Enthalpy is U + PV. It is not necessarily heat because heat change is not a state function. The utility of enthalpy is that it is a state function and can be measured under certain conditions. Those conditions are at constant pressure and no work except PV work. Under these conditions Q, heat exchange, becomes a state function. Q can be measured by the art of calorimetry. Standard values are calculated from heat capacities and latent heats involved using Hess's Law. H, U, [even S] are based on a total amount of reaction; all the reactants become products. This causes a problem because all reactions do not go to completion.

We pchem students are not the only ones that struggle with this; imagine how the pioneers had to struggle: no textbooks, lousy equipment, no standards, fighting established beliefs, not even knowing what matter and energy really were [i am not saying that we do know now]. They accomplished wonders in developing the Laws of Thermodynamics, laws that seem almost infallible. One big question remained reactions did not go to completion, the question of equilibrium.

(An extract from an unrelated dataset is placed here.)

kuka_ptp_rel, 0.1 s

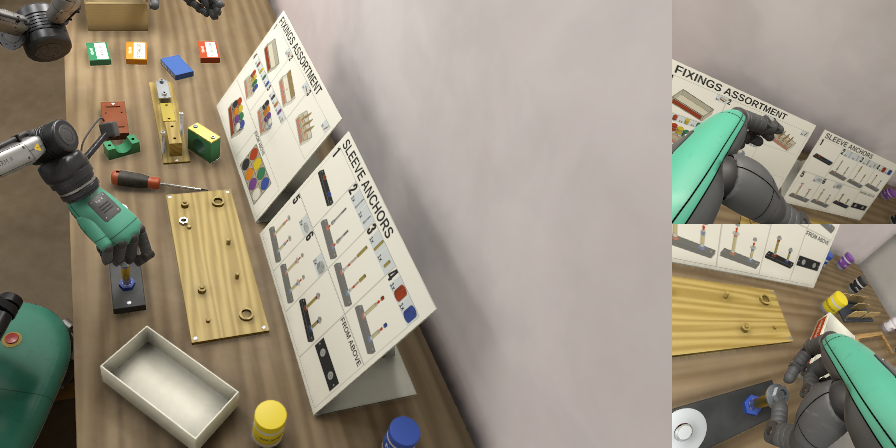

Gibbs, Helmholz and many others realized that there were two competing or complementary processes in literally everything: the release of energy and the increase of entropy. The increase in entropy happened because of the release of energy. When the energy release slowed the entropy increase slowed until at equilibrium they were equal. At equilibrium forward and reverse reactions have equal rates. There are some reactants that will not react. This effectively means that this heat from the reaction cannot be removed from the reaction. This energy is quantified by TdS. The maximum amount of heat that can be turned into work is A = U - TS at constant volume or G = H -TS at constant pressure. The First Law establishes that work and heat are equivalent. The Second Law states that some of the heat must remain at equilibrium and cannot be converted into work [without changing the conditions].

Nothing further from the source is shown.